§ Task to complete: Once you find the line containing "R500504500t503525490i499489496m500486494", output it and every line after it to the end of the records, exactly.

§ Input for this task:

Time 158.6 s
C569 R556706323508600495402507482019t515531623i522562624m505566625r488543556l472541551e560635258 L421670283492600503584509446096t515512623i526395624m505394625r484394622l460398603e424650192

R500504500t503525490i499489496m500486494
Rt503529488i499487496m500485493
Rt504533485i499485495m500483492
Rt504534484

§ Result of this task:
R500504500t503525490i499489496m500486494
Rt503529488i499487496m500485493
Rt504533485i499485495m500483492
Rt504534484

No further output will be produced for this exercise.